Bonds are generally popular as fixed-income securities and comprise one of the primary asset classes that investors are commonly familiar with, cash equivalents and stocks or equities. When companies or other business entities need to raise capital to finance a new project, maintain their existing operations, or refinance any current debt, they might issue bonds directly to the investors in the market. 

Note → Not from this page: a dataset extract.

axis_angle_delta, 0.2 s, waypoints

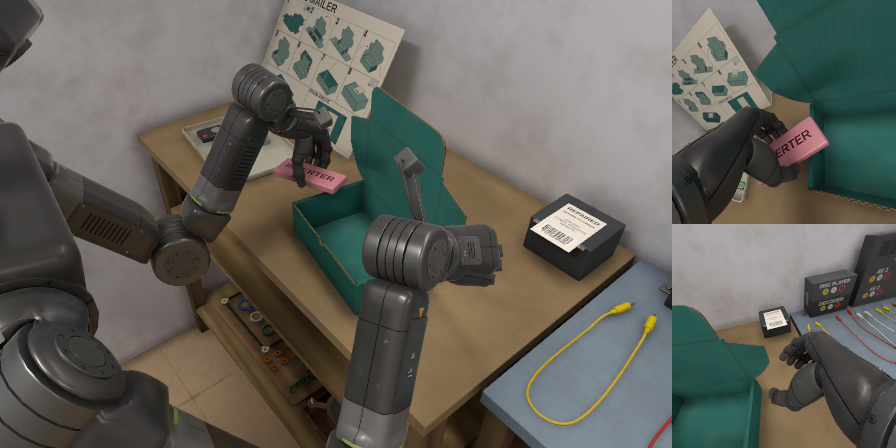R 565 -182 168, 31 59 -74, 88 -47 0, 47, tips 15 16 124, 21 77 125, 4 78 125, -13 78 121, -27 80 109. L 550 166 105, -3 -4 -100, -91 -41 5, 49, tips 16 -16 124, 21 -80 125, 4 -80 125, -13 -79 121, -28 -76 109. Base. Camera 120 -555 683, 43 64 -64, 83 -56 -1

The issuer releases a bond that includes the loan terms, the payments of interest that will be given to the investor, and the time the bond principal should be paid back or its maturity date. The payment of interest is known as the coupon and is a part of the bondholder’s return that they get for loaning their capital to the issuer. The rate of interest on which the payment is determined is known as the coupon rate. 

Kavan Choksihow do bonds work for the investor?

Leading investor, business and finance expert, Kavan Choksi, states that the initial cost of a majority of bonds is generally set at par or at a $1000 face value for an individual bond. Its actual price in the market relies on many factors like the credit quality of its issuer, the time period until its expiration and the coupon rate that is compared to the general rate of interest environment during a specific time. The bond’s face value is the amount that will be given to the borrower on its maturity. 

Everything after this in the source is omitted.